Syed Ali Tirmizi (سيد علي ترمذي), more commonly known as Pir Baba (پير بابا), was a Sufi Pir who settled in Buner in present-day Khyber Pakhtunkhwa, Pakistan.

He was a Hussaini Syed, probably born in 908 AH (1502 CE), in Fergana (present-day Uzbekistan), of Sayyid descent. He died in AH 991 (1583 CE). He and his disciple Akhun Darweza Baba had major differences with Pir Roshan regarding his 'Roshnai Movement'. Hazrat Pir Baba was a stalwart of the Chishti, Kabrawi, Sarwardi, and Qadri Sufi order, which emphasised strict adherence to the Sharia of Islam.

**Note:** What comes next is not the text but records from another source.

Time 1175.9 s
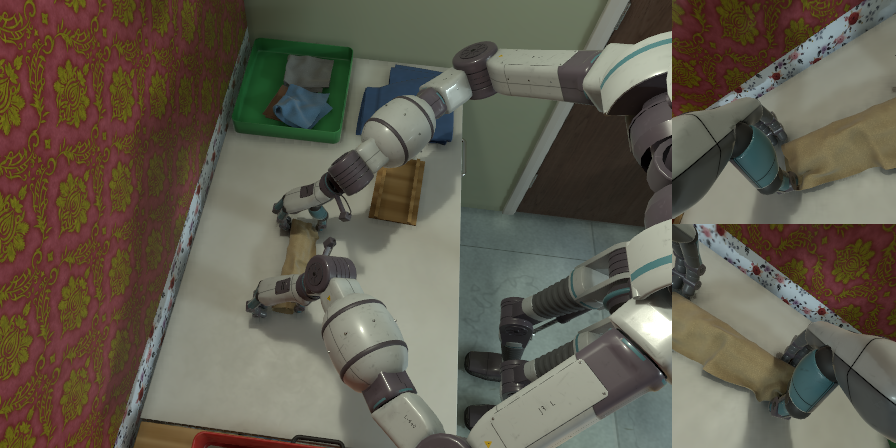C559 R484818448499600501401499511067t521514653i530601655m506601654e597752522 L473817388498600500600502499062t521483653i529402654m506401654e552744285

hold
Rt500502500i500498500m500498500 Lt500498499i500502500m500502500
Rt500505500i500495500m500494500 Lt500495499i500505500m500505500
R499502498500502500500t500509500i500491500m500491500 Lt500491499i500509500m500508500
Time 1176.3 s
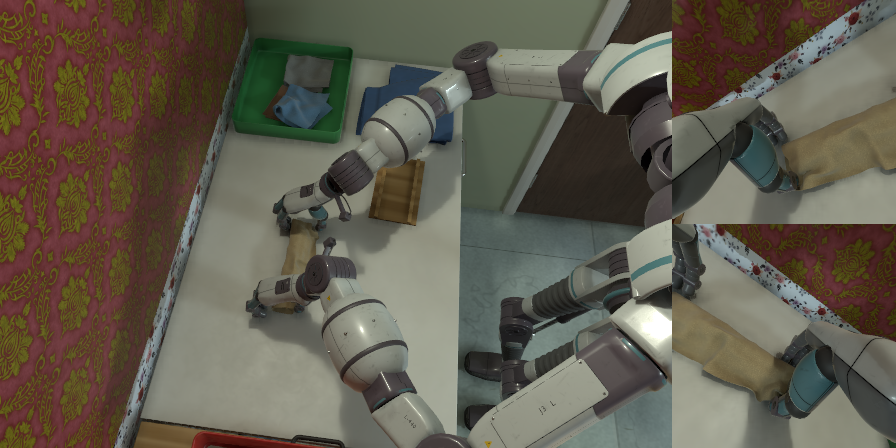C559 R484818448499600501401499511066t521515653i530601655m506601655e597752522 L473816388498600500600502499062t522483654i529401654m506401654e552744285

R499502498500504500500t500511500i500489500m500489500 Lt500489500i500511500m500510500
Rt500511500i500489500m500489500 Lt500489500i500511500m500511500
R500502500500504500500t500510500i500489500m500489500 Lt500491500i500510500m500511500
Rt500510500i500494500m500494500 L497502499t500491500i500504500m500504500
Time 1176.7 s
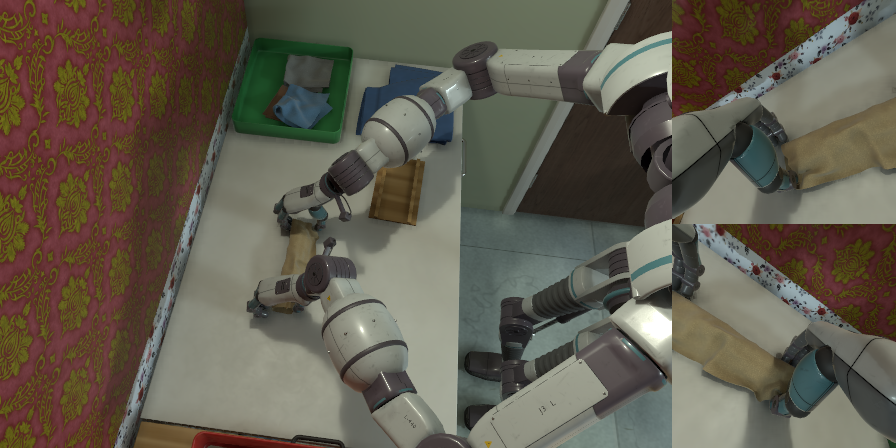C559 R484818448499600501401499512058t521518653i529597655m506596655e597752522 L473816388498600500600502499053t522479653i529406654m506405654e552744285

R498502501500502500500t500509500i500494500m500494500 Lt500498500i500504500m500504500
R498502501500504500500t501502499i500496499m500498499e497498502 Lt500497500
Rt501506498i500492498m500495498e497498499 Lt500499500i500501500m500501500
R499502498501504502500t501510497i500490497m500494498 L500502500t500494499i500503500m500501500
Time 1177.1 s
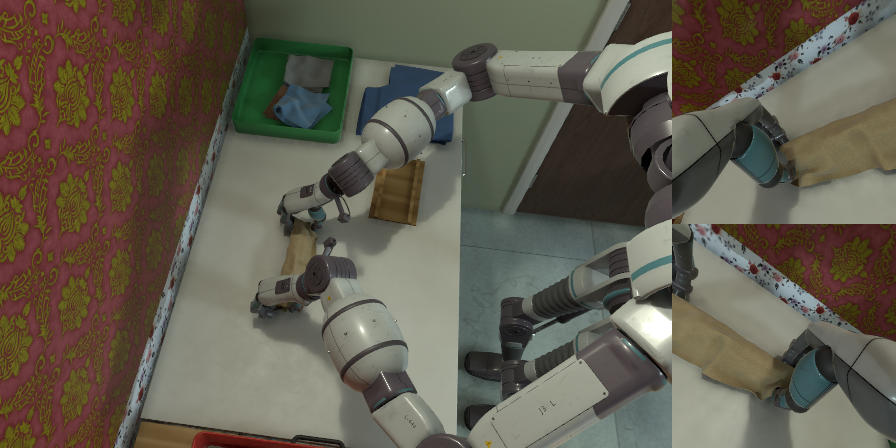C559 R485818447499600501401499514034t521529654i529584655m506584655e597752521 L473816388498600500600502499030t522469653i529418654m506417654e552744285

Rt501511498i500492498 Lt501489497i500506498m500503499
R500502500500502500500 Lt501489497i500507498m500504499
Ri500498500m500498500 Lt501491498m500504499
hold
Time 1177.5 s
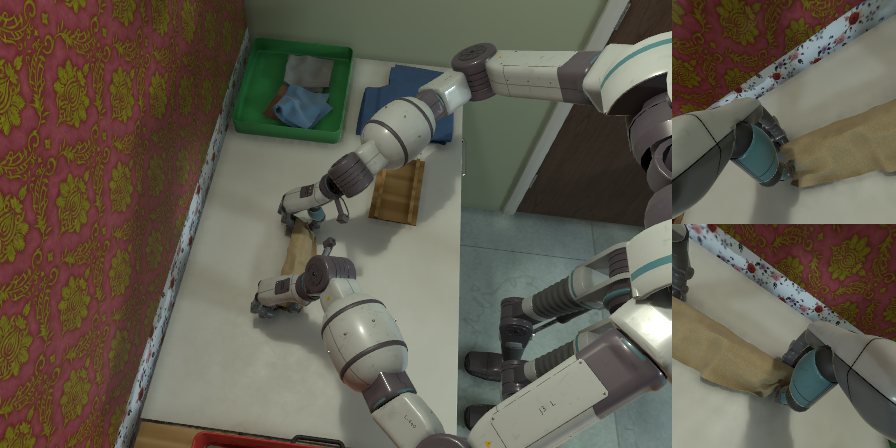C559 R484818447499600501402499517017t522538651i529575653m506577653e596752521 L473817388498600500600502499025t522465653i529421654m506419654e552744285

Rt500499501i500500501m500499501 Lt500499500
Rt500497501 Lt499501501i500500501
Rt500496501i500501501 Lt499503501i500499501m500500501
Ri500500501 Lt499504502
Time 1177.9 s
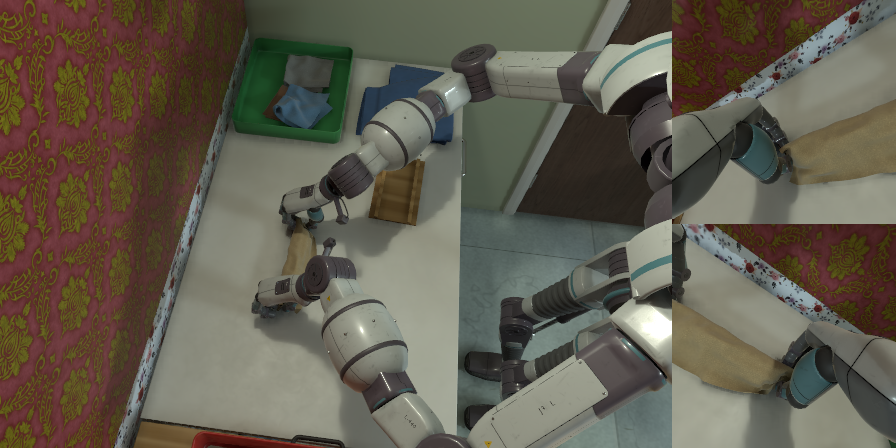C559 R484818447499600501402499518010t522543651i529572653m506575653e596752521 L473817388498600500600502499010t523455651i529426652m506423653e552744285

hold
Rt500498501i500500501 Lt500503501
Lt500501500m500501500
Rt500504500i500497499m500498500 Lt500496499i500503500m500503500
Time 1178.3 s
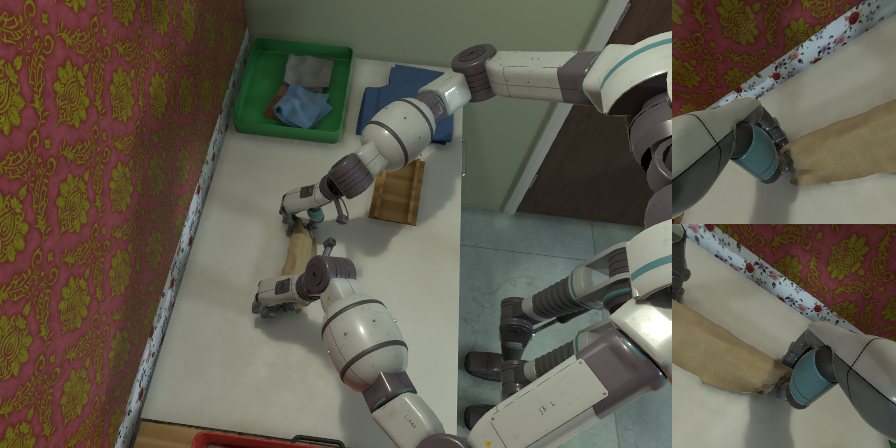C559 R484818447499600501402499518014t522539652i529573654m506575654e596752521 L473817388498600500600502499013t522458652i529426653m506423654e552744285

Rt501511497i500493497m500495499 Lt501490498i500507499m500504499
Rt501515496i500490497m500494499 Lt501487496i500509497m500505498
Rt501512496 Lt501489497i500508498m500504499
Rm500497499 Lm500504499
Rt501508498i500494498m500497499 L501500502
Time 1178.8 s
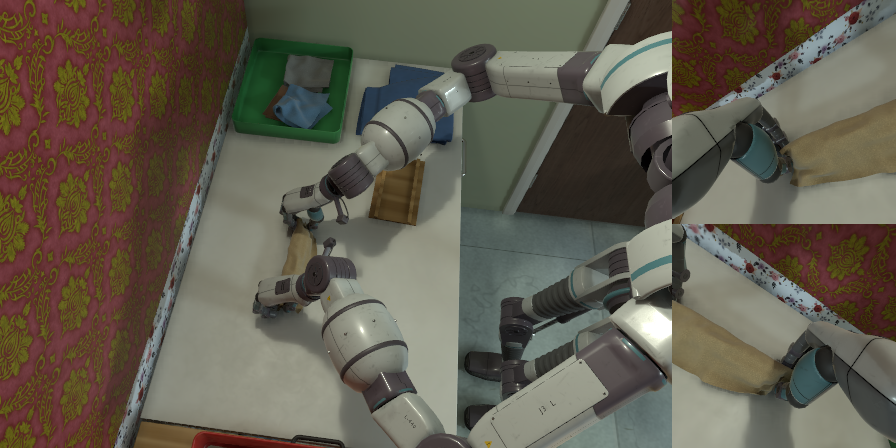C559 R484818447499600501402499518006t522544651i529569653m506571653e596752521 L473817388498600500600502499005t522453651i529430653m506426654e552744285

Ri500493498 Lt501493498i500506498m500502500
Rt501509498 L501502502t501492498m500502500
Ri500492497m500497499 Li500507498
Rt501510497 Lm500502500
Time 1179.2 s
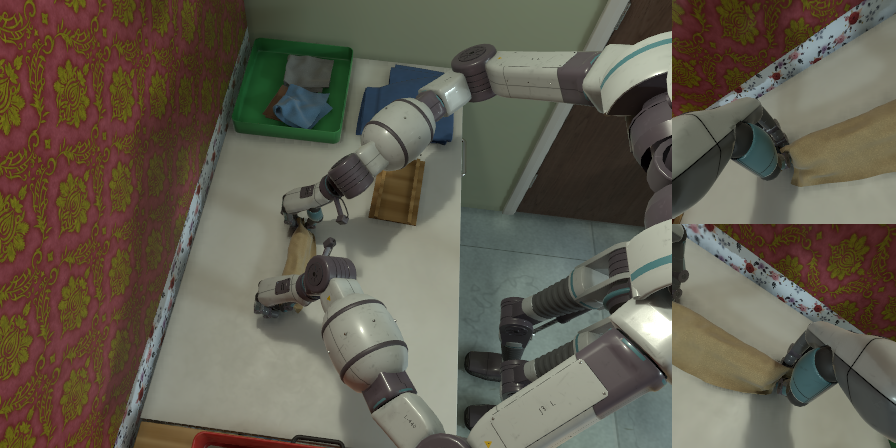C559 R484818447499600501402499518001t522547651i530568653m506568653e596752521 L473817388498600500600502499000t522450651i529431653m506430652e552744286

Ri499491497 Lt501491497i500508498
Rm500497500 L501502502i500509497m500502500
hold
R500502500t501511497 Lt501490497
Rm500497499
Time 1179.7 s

He and his disciple Akhun Darweza baba saw Pir Roshan's teachings as a deviation from the path of Prophet Muhammad SWS and the consensus of scholars. Moreover, they were aligned with the existing social and tribal hierarchy. Hazrat Pir Baba and Akhun Darweza baba had theological differences with Pir Roshan's teachings. They saw his teachings a dangerous innovation in the religion (bid'ah). The Mughal fought him because he challenged their rule.

==Shrine (Mazar)==
Baba's grave and shrine is in Pacha Killay village in the mountainous Buner District of present-day Khyber Pakhtunkhwa.

In 2009, the Sufi shrine of Pir Baba was closed down by Taliban temporarily.